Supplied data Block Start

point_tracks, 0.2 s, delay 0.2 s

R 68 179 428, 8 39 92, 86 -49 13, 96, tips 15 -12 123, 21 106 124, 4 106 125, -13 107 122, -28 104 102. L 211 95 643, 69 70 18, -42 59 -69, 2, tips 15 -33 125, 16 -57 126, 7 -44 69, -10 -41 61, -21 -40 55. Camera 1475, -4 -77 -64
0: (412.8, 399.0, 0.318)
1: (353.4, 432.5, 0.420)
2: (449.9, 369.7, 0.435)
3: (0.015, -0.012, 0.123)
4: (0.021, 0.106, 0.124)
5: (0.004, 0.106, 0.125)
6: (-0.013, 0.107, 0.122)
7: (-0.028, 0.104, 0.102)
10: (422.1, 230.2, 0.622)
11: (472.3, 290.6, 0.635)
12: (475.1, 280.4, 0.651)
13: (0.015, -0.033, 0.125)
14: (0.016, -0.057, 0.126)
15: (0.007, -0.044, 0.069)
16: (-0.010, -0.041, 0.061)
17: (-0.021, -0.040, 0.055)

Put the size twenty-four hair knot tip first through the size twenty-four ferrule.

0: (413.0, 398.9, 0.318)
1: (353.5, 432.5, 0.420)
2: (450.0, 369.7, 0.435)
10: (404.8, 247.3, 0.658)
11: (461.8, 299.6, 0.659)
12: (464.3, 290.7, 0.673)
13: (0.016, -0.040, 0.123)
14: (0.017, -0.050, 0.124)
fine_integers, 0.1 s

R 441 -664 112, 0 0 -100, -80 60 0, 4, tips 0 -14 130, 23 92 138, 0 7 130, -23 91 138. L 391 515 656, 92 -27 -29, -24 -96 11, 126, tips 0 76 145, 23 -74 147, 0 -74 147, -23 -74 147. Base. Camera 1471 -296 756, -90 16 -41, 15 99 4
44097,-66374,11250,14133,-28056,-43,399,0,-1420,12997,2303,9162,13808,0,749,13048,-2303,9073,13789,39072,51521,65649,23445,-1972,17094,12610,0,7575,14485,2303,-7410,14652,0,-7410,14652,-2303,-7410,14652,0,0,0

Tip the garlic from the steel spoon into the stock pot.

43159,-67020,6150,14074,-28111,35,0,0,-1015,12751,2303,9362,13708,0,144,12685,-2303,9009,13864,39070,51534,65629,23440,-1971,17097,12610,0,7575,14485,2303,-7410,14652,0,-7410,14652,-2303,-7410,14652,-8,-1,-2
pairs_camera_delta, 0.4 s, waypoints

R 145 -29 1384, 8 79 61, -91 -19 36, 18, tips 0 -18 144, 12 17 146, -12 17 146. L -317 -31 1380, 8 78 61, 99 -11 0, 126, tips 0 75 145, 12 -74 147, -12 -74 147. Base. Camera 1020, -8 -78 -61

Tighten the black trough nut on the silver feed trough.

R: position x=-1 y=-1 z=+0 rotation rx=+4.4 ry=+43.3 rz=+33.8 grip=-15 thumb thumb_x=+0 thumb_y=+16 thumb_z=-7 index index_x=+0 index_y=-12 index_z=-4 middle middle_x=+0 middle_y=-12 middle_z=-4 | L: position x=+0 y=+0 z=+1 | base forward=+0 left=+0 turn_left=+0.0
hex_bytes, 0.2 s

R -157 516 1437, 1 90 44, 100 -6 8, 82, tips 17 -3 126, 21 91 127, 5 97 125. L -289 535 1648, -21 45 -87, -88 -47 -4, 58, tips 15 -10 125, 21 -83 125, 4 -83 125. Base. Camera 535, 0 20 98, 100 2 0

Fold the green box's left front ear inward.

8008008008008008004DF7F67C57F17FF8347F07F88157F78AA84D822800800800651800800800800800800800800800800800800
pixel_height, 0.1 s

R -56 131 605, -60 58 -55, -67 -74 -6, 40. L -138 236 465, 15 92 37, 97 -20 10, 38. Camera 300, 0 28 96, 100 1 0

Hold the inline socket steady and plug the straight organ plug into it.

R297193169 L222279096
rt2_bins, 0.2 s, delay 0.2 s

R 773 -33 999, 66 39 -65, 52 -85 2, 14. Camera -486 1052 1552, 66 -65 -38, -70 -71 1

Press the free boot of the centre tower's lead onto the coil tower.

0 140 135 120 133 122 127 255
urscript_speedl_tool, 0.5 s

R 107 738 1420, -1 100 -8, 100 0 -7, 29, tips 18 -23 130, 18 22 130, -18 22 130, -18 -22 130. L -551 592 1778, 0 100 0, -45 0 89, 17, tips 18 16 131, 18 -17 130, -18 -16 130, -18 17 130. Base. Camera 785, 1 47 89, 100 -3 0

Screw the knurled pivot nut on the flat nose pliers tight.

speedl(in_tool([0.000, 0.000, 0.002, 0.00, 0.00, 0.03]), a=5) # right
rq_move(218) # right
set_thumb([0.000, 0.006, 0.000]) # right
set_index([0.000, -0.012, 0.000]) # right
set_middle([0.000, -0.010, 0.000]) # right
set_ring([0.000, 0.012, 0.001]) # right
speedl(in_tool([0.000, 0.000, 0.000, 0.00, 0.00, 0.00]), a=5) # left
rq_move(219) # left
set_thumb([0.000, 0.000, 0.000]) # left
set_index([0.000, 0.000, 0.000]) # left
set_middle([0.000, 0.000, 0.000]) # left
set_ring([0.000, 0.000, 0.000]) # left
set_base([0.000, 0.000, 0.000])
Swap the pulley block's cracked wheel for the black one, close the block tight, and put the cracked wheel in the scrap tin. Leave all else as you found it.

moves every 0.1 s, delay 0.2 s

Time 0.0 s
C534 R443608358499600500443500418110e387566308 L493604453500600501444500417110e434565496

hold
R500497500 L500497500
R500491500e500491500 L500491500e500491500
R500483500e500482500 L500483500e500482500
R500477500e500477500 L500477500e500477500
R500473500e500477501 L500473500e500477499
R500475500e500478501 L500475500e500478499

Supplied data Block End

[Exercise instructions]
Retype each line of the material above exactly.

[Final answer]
point_tracks, 0.2 s, delay 0.2 s

R 68 179 428, 8 39 92, 86 -49 13, 96, tips 15 -12 123, 21 106 124, 4 106 125, -13 107 122, -28 104 102. L 211 95 643, 69 70 18, -42 59 -69, 2, tips 15 -33 125, 16 -57 126, 7 -44 69, -10 -41 61, -21 -40 55. Camera 1475, -4 -77 -64
0: (412.8, 399.0, 0.318)
1: (353.4, 432.5, 0.420)
2: (449.9, 369.7, 0.435)
3: (0.015, -0.012, 0.123)
4: (0.021, 0.106, 0.124)
5: (0.004, 0.106, 0.125)
6: (-0.013, 0.107, 0.122)
7: (-0.028, 0.104, 0.102)
10: (422.1, 230.2, 0.622)
11: (472.3, 290.6, 0.635)
12: (475.1, 280.4, 0.651)
13: (0.015, -0.033, 0.125)
14: (0.016, -0.057, 0.126)
15: (0.007, -0.044, 0.069)
16: (-0.010, -0.041, 0.061)
17: (-0.021, -0.040, 0.055)

Put the size twenty-four hair knot tip first through the size twenty-four ferrule.

0: (413.0, 398.9, 0.318)
1: (353.5, 432.5, 0.420)
2: (450.0, 369.7, 0.435)
10: (404.8, 247.3, 0.658)
11: (461.8, 299.6, 0.659)
12: (464.3, 290.7, 0.673)
13: (0.016, -0.040, 0.123)
14: (0.017, -0.050, 0.124)
fine_integers, 0.1 s

R 441 -664 112, 0 0 -100, -80 60 0, 4, tips 0 -14 130, 23 92 138, 0 7 130, -23 91 138. L 391 515 656, 92 -27 -29, -24 -96 11, 126, tips 0 76 145, 23 -74 147, 0 -74 147, -23 -74 147. Base. Camera 1471 -296 756, -90 16 -41, 15 99 4
44097,-66374,11250,14133,-28056,-43,399,0,-1420,12997,2303,9162,13808,0,749,13048,-2303,9073,13789,39072,51521,65649,23445,-1972,17094,12610,0,7575,14485,2303,-7410,14652,0,-7410,14652,-2303,-7410,14652,0,0,0

Tip the garlic from the steel spoon into the stock pot.

43159,-67020,6150,14074,-28111,35,0,0,-1015,12751,2303,9362,13708,0,144,12685,-2303,9009,13864,39070,51534,65629,23440,-1971,17097,12610,0,7575,14485,2303,-7410,14652,0,-7410,14652,-2303,-7410,14652,-8,-1,-2
pairs_camera_delta, 0.4 s, waypoints

R 145 -29 1384, 8 79 61, -91 -19 36, 18, tips 0 -18 144, 12 17 146, -12 17 146. L -317 -31 1380, 8 78 61, 99 -11 0, 126, tips 0 75 145, 12 -74 147, -12 -74 147. Base. Camera 1020, -8 -78 -61

Tighten the black trough nut on the silver feed trough.

R: position x=-1 y=-1 z=+0 rotation rx=+4.4 ry=+43.3 rz=+33.8 grip=-15 thumb thumb_x=+0 thumb_y=+16 thumb_z=-7 index index_x=+0 index_y=-12 index_z=-4 middle middle_x=+0 middle_y=-12 middle_z=-4 | L: position x=+0 y=+0 z=+1 | base forward=+0 left=+0 turn_left=+0.0
hex_bytes, 0.2 s

R -157 516 1437, 1 90 44, 100 -6 8, 82, tips 17 -3 126, 21 91 127, 5 97 125. L -289 535 1648, -21 45 -87, -88 -47 -4, 58, tips 15 -10 125, 21 -83 125, 4 -83 125. Base. Camera 535, 0 20 98, 100 2 0

Fold the green box's left front ear inward.

8008008008008008004DF7F67C57F17FF8347F07F88157F78AA84D822800800800651800800800800800800800800800800800800
pixel_height, 0.1 s

R -56 131 605, -60 58 -55, -67 -74 -6, 40. L -138 236 465, 15 92 37, 97 -20 10, 38. Camera 300, 0 28 96, 100 1 0

Hold the inline socket steady and plug the straight organ plug into it.

R297193169 L222279096
rt2_bins, 0.2 s, delay 0.2 s

R 773 -33 999, 66 39 -65, 52 -85 2, 14. Camera -486 1052 1552, 66 -65 -38, -70 -71 1

Press the free boot of the centre tower's lead onto the coil tower.

0 140 135 120 133 122 127 255
urscript_speedl_tool, 0.5 s

R 107 738 1420, -1 100 -8, 100 0 -7, 29, tips 18 -23 130, 18 22 130, -18 22 130, -18 -22 130. L -551 592 1778, 0 100 0, -45 0 89, 17, tips 18 16 131, 18 -17 130, -18 -16 130, -18 17 130. Base. Camera 785, 1 47 89, 100 -3 0

Screw the knurled pivot nut on the flat nose pliers tight.

speedl(in_tool([0.000, 0.000, 0.002, 0.00, 0.00, 0.03]), a=5) # right
rq_move(218) # right
set_thumb([0.000, 0.006, 0.000]) # right
set_index([0.000, -0.012, 0.000]) # right
set_middle([0.000, -0.010, 0.000]) # right
set_ring([0.000, 0.012, 0.001]) # right
speedl(in_tool([0.000, 0.000, 0.000, 0.00, 0.00, 0.00]), a=5) # left
rq_move(219) # left
set_thumb([0.000, 0.000, 0.000]) # left
set_index([0.000, 0.000, 0.000]) # left
set_middle([0.000, 0.000, 0.000]) # left
set_ring([0.000, 0.000, 0.000]) # left
set_base([0.000, 0.000, 0.000])
Swap the pulley block's cracked wheel for the black one, close the block tight, and put the cracked wheel in the scrap tin. Leave all else as you found it.

moves every 0.1 s, delay 0.2 s

Time 0.0 s
C534 R443608358499600500443500418110e387566308 L493604453500600501444500417110e434565496

hold
R500497500 L500497500
R500491500e500491500 L500491500e500491500
R500483500e500482500 L500483500e500482500
R500477500e500477500 L500477500e500477500
R500473500e500477501 L500473500e500477499
R500475500e500478501 L500475500e500478499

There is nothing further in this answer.